21In the discussion that follows, I italicize names and render conceptions in capitals.

22In his Fifth Objection, Hobbes argues that Christians are forbidden from making graven images because ‘otherwise we might think that we were conceiving of him who is incapable of being conceived’ (AT VII.180; CSM II.127). Regarding this passage, Martinich (The Two Gods of the Leviathan, 54) appeals to Leviathan 11 (EW III.92–93) to argue that ‘[t]he clear thrust of this passage [from Leviathan] is that people can conceive of God even if they have no sense experience of him’. However, Martinich's claim results from a failure to see that Hobbes uses conceive in two distinct ways: first, to discuss the process of forming conceptions, and second, to refer to the process of analysing and synthesizing in order to learn about a thing's nature or whether it exists (for examples of the first usage, see EL I.8, EL III.4, OL I.3–4, and OL I.21; for examples of the second usage, see EL XI.2, OL I.9, and OL I.68). For Hobbes, we can conceive only that there is a God – the second sense of conceive – when we look at the world around us and conceive that there is a cause of all that is. Duncan highlights that even though Hobbes does not think that we can have an idea of God, Hobbes is nevertheless committed to the existence of immaterial beings, such as angels, in his Objections to the Meditations (The English Works of Thomas Hobbes, 444).

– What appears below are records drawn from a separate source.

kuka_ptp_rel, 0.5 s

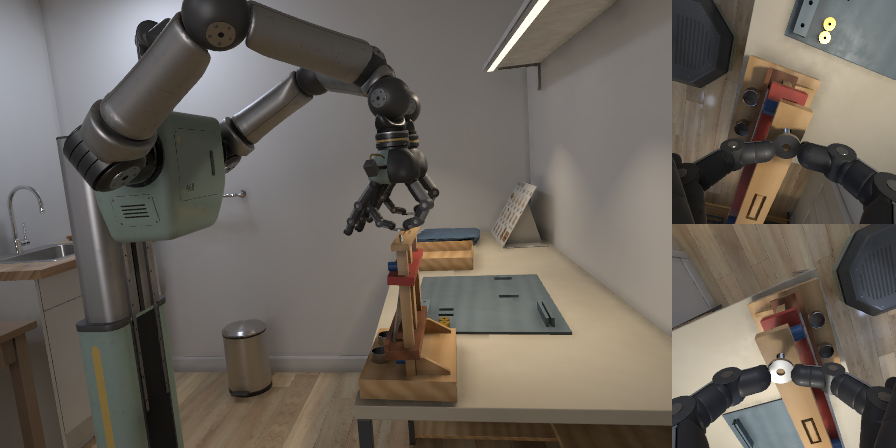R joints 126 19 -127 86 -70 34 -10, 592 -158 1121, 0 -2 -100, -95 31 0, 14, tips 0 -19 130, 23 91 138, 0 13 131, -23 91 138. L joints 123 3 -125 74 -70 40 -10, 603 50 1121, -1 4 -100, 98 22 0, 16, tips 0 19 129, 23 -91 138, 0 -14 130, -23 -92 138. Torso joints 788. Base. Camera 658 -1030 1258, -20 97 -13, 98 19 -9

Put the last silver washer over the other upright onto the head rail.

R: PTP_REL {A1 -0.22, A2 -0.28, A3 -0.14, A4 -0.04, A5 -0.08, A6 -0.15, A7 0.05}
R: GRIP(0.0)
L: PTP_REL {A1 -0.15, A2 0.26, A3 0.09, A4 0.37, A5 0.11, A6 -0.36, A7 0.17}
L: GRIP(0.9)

23In Anti-White, the imaginability restriction allows Hobbes to radically redefine being (ens) as ‘everything that has space, or which can be measured as to length, breadth and depth’ (Hobbes, Thomas White's De Mundo Examined, 311), so that ens and ‘body’ become synonymous.

24Hobbes provides a third example in De corpore 6.3 (OL I.60) that I do not discuss.

25Hobbes claims this in Elements of Law: ‘Seeing there be many conceptions of one and the same thing, and for every several conception we give it a several name’ (EL V.5).

26See De corpore 6.4 (OL I.61). Hobbes uses cognoscere to describe apprehension of simplest conceptions and contrasts it with scire to describe knowledge of the ‘causes of things’ acquired by analysis and synthesis. The Molesworth translation (EW I.68) and the most recent translation of Part I of De corpore (Hobbes, Computatio sive Logica, 292–3) obscure this distinction between cognoscere and scire by translating both as ‘know/known’.